If using a different battery (I actually changed planned batteries because of this), you MUST access the charge information of the battery. The circuit is designed around using these batteries and using different batteries (of greater, lower, or possibly equal power) will change the circuit. The ADP2291 datasheet has all of the information about choosing the right resistor (here played by the 100M ohm resistor) and the right transistor (here played by the PNP BCPS1) to match the batteries. It's also important to note that the transistor might get hot, so use wider traces on the PCB to soak up some of the heat.
Now, if only I had a Chumby to test it on... (actually, before anyone tests it out on a Chumby, it'd probably be smart to replicate the whole power circuit and try it on that alone to make sure you don't fry anything of real value. The ADP2291 is only a buck a chip (which is a lot to ask to be added to Chumby, but pretty cheap for a hobbyist) and if you're super kind the Analog Devices reps might even send you a free one or two. They're also teensy tiny buggers (3mm x 3mm) so use a pair of tweezers while soldering if you've got a free hand. Barring I did everything with my math right, the circuit should work fine. The biggest thing I can imagine that would go wrong would be the transistor burning out, but if that happens I'll let you know and I'll step up to a beefier switch. To the Chumbyista: this would be a nice addition that a lot of hobbyists might want, you might want to consider making a bit of room on the PCB for it if at all possible, it's only a few mm^2 :-D).
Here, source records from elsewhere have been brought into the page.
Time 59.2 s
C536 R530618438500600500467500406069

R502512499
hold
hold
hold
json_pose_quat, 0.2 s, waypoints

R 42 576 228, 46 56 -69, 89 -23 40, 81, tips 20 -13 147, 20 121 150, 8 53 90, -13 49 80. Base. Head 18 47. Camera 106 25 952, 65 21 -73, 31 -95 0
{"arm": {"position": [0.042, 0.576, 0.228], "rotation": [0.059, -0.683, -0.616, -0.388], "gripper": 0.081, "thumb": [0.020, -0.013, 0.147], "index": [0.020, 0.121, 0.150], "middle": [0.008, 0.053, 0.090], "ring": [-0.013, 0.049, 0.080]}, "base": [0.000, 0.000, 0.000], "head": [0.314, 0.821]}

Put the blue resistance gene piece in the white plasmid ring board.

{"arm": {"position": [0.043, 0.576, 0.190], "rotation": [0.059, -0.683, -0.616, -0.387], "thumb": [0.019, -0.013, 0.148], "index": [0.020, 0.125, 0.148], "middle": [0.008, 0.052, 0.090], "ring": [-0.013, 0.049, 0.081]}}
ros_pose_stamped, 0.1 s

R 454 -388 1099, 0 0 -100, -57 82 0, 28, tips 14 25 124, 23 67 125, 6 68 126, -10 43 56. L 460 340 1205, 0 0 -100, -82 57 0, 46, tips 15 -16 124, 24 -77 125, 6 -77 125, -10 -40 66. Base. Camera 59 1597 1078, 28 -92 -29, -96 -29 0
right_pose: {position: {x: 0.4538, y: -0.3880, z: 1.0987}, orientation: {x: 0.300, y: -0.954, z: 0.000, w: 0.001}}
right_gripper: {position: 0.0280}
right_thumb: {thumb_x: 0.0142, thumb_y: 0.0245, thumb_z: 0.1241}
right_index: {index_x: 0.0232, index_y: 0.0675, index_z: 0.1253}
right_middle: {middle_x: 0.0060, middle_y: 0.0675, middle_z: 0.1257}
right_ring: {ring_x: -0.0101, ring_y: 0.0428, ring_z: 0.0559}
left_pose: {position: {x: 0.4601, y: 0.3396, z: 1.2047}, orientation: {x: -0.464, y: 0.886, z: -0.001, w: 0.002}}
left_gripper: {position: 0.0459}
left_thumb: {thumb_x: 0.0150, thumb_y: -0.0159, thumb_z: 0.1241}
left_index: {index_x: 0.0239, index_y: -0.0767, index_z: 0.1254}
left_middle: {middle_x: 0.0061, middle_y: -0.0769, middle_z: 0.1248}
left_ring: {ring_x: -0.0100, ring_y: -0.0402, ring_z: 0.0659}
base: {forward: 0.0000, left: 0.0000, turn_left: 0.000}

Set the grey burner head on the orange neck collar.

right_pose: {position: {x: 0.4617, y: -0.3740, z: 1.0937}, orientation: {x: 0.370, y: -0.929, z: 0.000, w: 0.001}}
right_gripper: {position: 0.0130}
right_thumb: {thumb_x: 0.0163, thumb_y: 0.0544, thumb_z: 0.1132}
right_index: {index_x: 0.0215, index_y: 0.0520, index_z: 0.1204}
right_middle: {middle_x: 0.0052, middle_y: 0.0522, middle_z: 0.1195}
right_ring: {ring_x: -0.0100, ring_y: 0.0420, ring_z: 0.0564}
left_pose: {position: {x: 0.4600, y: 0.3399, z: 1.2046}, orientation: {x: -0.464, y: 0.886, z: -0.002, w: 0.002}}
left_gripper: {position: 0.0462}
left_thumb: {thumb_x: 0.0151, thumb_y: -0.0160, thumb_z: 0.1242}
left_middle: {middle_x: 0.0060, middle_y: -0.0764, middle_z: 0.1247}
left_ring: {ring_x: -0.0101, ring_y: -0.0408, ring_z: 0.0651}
Future modifications include: Either adding a second A/D or removing the squeeze-o-meter/ambient light sensor and adding a battery voltage analog in for a battery-life meter. Using a digital input to indicate whether the Chumby is in battery mode or is plugged in (via the STAT pin on the LTC4412). (possibly) NiCad/NiMH charger for R/C car hobbyists.
Second implementation is the quick and dirty move to the daughtercard as expressed by bunnie. Filter could be made better by adding a fuse to protect charging circuit and a R-C filter to clip out the remaining noise in the line. I'll be testing this circuit individually as soon as I recieve all of the components I need to do so (most are ordered, though it looks as if I'll have to pick up those diodes...).
Power-wise, in an ideal setting, 2400mA with a steady 200mA drain would last 12 hours, but reality is that the device would likely cut out at about 8 at best (peak power usage at 300mA, and capacity losses due to heat from all of the devices). It's worthy of noting the battery pack provides almost 4 times the amount of power as compared to the iPod 3/4G battery, but roughly 1.5x that of the 1st gen's Lithium Polymer battery. That being said, Chumby with a LiON pack will probably be hefty.